LOUISVILLE — The expected pace scenario for the 137th Kentucky Derby took a twist Tuesday as word came down that Grade I winner J P's Gusto and Rebel Stakes winner The Factor will not contest the 11/4-mile classic.
On yet another soggy morning at Churchill Downs, trainer Bob Baffert said he was "leaning against" starting The Factor in the first leg of the Triple Crown.
Shortly after that statement, owner George Bolton confirmed that they were going to err on the side of caution and officially remove The Factor from Derby consideration.
"It's much too quick," Bolton said. "We don't want to run a horse that isn't right. The right thing for The Factor is to wait and go either to the Preakness, Met Mile, Woody Stephens or something like that."
The Factor displaced his palate during his seventh-place finish in the Grade I Arkansas Derby on April 16 and underwent minor throat surgery last week to correct the issue.
Baffert said his concerns about The Factor's one-dimensional running style and ability to handle the 11/4 miles were also big reasons he is inclined to point the son of War Front to a different race.
A confirmed front-runner, The Factor blazed his way to victories in the Grade II San Vicente and a 61/4-length win in the Rebel while on the lead but was clearly not as comfortable when he had to sit off horses in the Arkansas Derby — displaced palate or not.
"We want to get him really right, and the mile and a quarter has always been in the back of my mind," Baffert said. "He's going to want to go too fast. He's not a true mile-and-a-quarter horse."
J P's Gusto, who set the pace in the Arkansas Derby before fading to eighth, was also withdrawn from consideration from the Derby, according to John O'Hara, racing manager for owner Gem Inc.

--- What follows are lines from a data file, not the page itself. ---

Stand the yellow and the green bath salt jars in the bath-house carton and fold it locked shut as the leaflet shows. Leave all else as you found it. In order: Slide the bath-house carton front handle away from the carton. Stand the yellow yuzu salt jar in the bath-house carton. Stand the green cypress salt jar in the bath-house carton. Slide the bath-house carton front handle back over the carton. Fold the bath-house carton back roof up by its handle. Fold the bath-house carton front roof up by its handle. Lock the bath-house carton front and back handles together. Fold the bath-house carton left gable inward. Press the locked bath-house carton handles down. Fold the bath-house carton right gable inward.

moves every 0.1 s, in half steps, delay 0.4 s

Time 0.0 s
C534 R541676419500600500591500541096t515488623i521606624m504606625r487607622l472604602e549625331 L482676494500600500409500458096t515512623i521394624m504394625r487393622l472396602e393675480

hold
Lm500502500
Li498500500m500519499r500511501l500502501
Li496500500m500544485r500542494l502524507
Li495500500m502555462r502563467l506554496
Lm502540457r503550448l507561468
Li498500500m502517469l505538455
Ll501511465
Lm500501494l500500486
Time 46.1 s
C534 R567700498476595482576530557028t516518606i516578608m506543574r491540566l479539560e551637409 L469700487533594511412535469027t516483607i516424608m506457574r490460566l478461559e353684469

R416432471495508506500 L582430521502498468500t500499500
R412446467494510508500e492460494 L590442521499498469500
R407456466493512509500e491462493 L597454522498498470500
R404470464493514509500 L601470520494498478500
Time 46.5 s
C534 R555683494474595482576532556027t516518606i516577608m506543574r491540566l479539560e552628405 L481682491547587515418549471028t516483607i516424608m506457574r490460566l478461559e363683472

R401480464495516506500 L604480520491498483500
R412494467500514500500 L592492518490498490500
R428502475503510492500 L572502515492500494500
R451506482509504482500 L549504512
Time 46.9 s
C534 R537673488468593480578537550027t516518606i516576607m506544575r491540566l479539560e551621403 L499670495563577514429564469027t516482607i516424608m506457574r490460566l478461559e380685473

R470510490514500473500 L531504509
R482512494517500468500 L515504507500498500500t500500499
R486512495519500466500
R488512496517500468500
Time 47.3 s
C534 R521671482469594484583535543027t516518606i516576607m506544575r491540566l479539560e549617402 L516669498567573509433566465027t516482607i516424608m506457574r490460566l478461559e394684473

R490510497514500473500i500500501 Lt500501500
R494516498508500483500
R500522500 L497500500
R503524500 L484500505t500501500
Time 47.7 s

The defections of J P's Gusto and The Factor not only play favorably for horses such as Soldat and Uncle Mo, who probably will be on or close to the pace, but they also clear the way for Florida Derby runner-up Shackleford and Twinspired, second in the Grade I Blue Grass Stakes, to crack the top 20 on the graded-stakes earnings list and get into the Kentucky Derby field.
The Daily Racing Form reported that Mike Smith will ride Twinspired in the Derby.
Silver Medallion, fourth in the Grade III Coolmore Lexington Stakes last weekend, is now the first horse out.
Midnight Interlude, Santiva put in works
Baffert does have one Kentucky Derby hopeful left in Grade I Santa Anita Derby winner Midnight Interlude, and the Hall of Fame trainer was further encouraged by his chances after the colt worked 6 furlongs in company over the sloppy Churchill track Tuesday.
The son of War Chant worked along with stablemate Mythical Power, covering the distance in 1:133⁄5.
"He's tough, he's a tough horse," Baffert said of the move. "He got a lot out of it."
Tom Walters' Santiva also worked in company Tuesday, drilling 4 furlongs in :491⁄5.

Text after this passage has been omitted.